In fact, Solr is not a database, it’s a document base. When using Solr, we don’t think in terms of rows and columns; instead we say that Solr stores documents with different fields in them. The reason Solr is fast, is that its default indexing is bottom-up, i.e. every document’s every word is put into an index, and searching through the document base actually is searching through that index. So instead of going through database rows to look for a search term in every column according to its type, we go directly at the index and find our search terms there. We can worry about the different data types in the different fields (if we need to) after we have retrieved the relevant documents.
An interesting thing is that Solr is also very quick to set up. You dn’t have to scrutinize your data and decide on the different (column) data types. As you start, you can import a complete dataset into Solr with no schema, and the different types of data will be inferred. You are then free to go on with the inferred data types for the different fields, or you can make your needed changes. But you get to index hundreds of thousands of documents first, if you like, and that in itself may be a great help when you examine your data afterwards!

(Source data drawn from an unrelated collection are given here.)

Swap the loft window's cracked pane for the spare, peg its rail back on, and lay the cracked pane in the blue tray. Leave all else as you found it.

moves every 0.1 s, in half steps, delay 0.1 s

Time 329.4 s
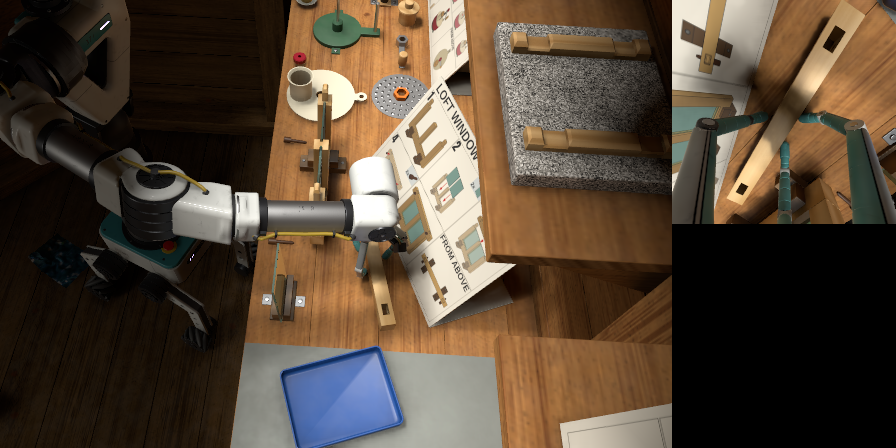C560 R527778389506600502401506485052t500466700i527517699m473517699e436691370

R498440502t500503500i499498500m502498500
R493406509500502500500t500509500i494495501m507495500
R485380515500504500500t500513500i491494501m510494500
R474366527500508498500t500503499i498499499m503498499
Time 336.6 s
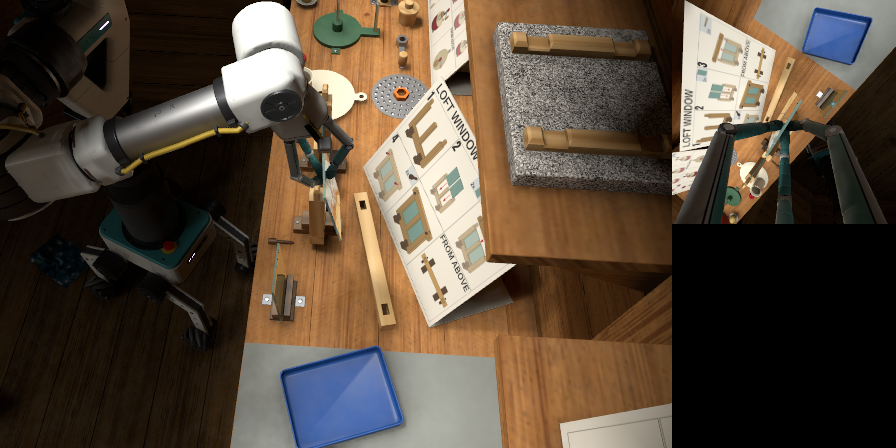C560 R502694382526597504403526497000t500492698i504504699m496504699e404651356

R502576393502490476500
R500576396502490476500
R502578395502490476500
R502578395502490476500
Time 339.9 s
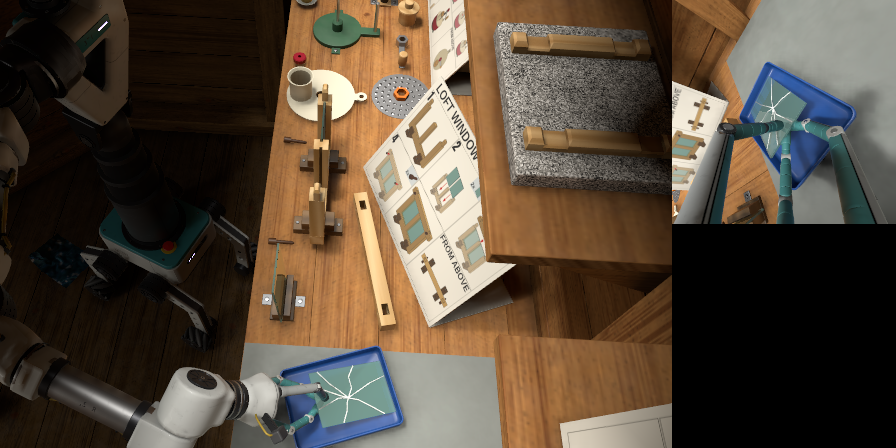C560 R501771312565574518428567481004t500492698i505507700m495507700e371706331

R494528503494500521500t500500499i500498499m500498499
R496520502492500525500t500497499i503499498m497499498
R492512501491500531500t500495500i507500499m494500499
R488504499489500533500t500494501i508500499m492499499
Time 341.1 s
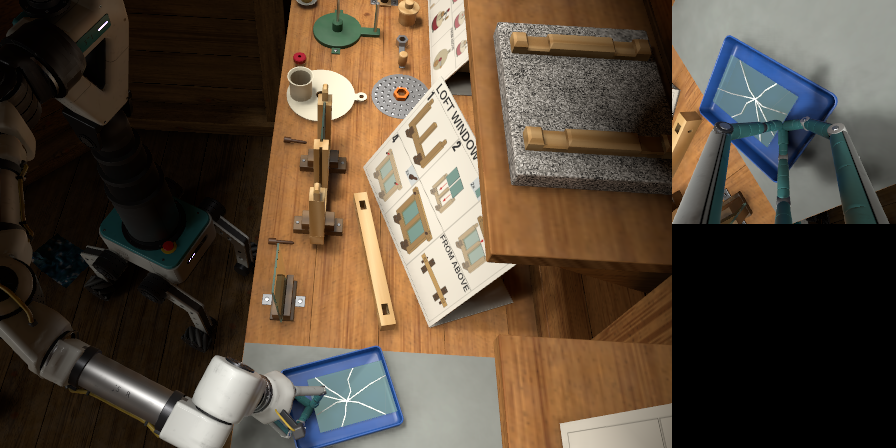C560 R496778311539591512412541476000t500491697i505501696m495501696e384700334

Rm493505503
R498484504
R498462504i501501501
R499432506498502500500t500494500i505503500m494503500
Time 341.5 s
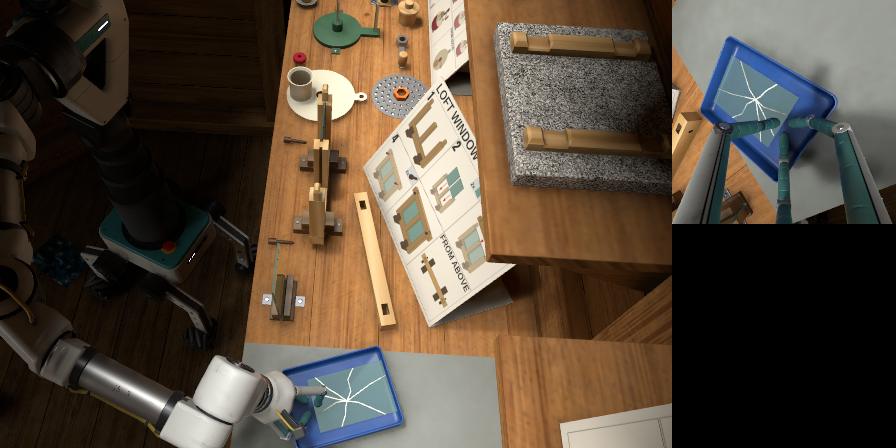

So if I were to create the Rebol Indexer again today, how would I go about it? Let’s say I still had the old MySQL database available. To get everything into Solr, I would convert it to json. I could pull out all the columns and make relevant json field names. But the very simplest way would be to pull out only one single column: the full-text one (in addition to the URL). This would be much quicker. Then I’d push it into Solr. It would be indexed, the search would work and that could be it! It would already give good hits and be much faster than the old MySQL setup was.
A slightly better solution would be to divide the documents in two piles: one for scripts, the other for everything else. Documents without scripts could be just one text field; and for scripts, I could pick out all the fields in the script header and place them in correspondingly named json fields. During the import into Solr, these fields would be categorized and automatically assigned the correct type. We would have the same smartness possibilities as in the old search engine, but it would be much faster, both in terms of setup efforts and in terms of yielding search results.
When databases are said to be fast, it’s actually true, but you still have to perform very structured selects on them. Searches in Solr aren’t as demanding. When we say that Solr is fast, it’s just because Solar is fast!